Resolving the second issue, the Supreme Court highlighted that the concurrent decision of the trial and the lower court in favour of the 1st Respondent were hinged on the weight attached to Exhibits P5, P9, and P10, all of which mentioned the Chieftaincy title of Obajemu before Edemorun in the list of High Chiefs in Erinmope-Ekiti. Their Lordships noted that the appellants’s adverse oral evidence on Exhibits P5, P9, and P10 appeared cogent, but they could not dislodge the binding effect of the exhibits.
The court held that Exhibits P5, P9 and P10 were official documents endowed with presumption of regularity and validity pursuant to Section 168(1) of the Evidence Act 2011, and that the law is firmly settled that when a declaration is approved by the appropriate authority as regulating a major chieftaincy title, the document is not only presumed to be a correct declaration of the custom and practice on the chieftaincy matter it regulates to the exclusion of any other custom, but also becomes a subsidiary legislation on the chieftaincy matter.

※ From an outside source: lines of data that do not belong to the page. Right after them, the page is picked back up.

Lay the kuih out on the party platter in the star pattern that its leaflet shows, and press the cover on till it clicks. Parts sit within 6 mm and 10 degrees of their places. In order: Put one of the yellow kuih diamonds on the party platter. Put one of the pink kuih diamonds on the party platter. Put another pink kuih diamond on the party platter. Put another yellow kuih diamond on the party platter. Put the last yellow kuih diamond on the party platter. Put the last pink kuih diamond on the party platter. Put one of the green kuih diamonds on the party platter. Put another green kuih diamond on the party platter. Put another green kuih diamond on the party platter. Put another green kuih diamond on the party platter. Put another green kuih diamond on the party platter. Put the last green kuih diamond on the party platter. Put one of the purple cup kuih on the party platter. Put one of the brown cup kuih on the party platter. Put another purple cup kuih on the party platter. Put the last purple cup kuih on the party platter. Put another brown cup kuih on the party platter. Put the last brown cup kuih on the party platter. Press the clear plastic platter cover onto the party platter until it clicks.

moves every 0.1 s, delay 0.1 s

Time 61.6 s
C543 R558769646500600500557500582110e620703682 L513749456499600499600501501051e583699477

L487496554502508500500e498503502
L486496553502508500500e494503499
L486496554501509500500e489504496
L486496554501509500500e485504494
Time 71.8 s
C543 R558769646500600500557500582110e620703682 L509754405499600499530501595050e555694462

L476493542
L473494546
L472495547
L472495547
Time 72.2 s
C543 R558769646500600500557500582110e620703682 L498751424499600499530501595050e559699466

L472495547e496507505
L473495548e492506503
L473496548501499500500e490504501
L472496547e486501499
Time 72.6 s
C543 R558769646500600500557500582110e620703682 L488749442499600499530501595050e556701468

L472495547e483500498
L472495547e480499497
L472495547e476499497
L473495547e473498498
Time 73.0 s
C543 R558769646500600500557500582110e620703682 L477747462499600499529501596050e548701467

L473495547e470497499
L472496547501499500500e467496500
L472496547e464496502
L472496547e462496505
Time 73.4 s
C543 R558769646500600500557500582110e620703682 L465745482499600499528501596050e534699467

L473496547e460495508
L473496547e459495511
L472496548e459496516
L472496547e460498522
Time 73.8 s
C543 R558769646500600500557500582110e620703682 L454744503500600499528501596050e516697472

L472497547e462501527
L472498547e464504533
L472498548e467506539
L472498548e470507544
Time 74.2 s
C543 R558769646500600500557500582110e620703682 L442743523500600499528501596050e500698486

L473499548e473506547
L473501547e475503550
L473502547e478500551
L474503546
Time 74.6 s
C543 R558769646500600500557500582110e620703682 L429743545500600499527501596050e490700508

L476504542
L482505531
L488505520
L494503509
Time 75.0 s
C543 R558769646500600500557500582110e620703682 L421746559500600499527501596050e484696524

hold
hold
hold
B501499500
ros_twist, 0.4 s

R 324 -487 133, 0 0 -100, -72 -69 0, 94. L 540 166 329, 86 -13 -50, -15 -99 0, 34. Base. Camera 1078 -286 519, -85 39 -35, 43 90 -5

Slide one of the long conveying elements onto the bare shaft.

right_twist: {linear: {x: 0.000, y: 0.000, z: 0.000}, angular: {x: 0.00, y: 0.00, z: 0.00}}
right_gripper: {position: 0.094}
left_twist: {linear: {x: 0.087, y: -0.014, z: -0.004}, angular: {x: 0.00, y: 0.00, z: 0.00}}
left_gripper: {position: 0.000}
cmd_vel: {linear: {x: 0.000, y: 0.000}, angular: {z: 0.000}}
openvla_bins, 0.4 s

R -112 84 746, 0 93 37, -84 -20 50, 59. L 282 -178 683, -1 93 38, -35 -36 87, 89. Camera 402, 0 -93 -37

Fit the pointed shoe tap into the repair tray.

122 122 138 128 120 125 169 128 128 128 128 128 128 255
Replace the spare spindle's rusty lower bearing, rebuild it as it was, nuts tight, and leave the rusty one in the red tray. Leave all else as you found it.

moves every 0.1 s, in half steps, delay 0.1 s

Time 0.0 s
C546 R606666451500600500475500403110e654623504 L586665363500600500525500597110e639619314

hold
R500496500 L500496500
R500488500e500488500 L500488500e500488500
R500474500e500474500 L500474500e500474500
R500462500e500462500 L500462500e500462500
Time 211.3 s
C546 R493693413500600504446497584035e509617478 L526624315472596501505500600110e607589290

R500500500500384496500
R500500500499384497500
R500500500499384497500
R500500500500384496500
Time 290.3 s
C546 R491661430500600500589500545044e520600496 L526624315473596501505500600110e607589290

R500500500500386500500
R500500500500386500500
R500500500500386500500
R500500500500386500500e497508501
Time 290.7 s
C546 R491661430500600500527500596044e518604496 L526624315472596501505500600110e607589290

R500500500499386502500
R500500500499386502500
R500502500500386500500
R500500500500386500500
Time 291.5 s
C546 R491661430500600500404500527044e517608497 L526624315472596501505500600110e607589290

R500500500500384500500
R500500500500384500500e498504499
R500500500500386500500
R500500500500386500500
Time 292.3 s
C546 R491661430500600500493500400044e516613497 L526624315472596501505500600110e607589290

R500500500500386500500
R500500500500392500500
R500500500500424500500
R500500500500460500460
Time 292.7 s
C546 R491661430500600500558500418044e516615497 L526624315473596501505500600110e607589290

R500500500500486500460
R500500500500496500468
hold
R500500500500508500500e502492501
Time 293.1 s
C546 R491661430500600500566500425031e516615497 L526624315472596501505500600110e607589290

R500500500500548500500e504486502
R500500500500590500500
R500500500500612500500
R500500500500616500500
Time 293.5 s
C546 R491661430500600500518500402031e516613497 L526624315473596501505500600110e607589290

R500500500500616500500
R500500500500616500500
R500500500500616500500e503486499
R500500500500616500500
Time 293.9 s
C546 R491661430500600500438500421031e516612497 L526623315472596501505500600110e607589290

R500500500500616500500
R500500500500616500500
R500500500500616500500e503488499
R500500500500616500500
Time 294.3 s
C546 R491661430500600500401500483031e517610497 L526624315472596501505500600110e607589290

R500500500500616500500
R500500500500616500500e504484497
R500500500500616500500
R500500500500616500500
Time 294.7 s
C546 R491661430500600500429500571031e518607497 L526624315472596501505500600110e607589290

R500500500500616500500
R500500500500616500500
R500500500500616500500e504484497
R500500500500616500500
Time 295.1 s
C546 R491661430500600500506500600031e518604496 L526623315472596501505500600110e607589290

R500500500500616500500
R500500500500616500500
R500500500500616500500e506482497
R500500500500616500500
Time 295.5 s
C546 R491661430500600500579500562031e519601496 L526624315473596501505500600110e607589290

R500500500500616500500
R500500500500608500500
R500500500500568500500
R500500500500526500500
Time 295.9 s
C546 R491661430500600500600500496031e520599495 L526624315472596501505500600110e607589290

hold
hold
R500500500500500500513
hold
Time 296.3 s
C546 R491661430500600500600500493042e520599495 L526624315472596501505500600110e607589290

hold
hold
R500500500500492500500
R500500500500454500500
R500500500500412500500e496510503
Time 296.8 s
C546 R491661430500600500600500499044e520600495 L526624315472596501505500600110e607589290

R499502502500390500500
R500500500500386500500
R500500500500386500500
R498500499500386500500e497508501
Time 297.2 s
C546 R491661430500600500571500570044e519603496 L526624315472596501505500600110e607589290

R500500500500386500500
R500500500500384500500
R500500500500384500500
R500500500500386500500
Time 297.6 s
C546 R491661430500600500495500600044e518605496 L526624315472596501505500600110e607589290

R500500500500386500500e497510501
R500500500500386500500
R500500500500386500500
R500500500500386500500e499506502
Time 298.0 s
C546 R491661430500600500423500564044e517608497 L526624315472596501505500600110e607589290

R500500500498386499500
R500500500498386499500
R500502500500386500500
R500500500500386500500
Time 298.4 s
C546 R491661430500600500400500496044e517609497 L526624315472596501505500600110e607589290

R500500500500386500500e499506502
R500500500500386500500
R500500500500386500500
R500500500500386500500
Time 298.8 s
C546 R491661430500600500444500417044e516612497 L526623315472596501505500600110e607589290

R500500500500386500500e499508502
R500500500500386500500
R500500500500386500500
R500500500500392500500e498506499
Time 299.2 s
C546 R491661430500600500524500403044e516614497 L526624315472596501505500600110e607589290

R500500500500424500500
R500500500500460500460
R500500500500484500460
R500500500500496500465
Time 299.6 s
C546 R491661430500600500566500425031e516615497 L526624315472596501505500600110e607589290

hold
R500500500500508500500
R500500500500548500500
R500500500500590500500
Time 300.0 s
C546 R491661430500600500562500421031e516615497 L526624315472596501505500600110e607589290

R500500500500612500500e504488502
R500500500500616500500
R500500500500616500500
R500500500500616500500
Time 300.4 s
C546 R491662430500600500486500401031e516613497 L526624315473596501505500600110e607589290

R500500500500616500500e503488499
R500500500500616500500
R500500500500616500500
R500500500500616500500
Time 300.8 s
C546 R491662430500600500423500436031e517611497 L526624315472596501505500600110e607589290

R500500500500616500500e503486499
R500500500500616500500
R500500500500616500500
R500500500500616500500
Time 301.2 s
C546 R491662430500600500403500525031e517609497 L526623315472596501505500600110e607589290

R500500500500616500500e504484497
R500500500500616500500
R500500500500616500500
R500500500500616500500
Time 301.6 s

Their Lordships clarified that the presumption of regularity of these documents is rebuttable and could be set aside, as the court is cloaked with the power or competence to set aside a Chieftaincy Declaration such as Exhibit P10 if it is not truly reflective of the existing customary law of the people. Another instance where the court will invalidate a registered chieftaincy declaration is where the process of making that declaration is in breach of the right to a fair hearing or where it offends any constitutional provision, Act of the National Assembly or Law of a State. As such, the right of 4th position of the 1st Respondent secured under the said Exhibits P5, P9 and P10 remains alive and kicking until the Appellants succeed in setting aside the said exhibits in a proceeding where the jurisdiction of the court is invoked for that purpose and all necessary parties are before the court.
Also, though Exhibit D3 resolved the issue of seniority in favour of the 2nd Appellant, there is no evidence that the report of the Chieftaincy Committee of Mobal Local Government was accepted by the then Ondo State Government. The law is that recommendations contained in the reports of a committee or a body set up by the government have neither the force of law nor can they confer a right or benefit on any person until the recommendation is accepted in a white paper or enacted into law.
Ultimately, the Supreme Court held that the appeal was without merit and affirmed the judgement of the lower court.
Appeal Dismissed.
Representation
K.B.A. Badmus, for the Appellants.
Rotimi Bunmi Adabembe, for the Respondents.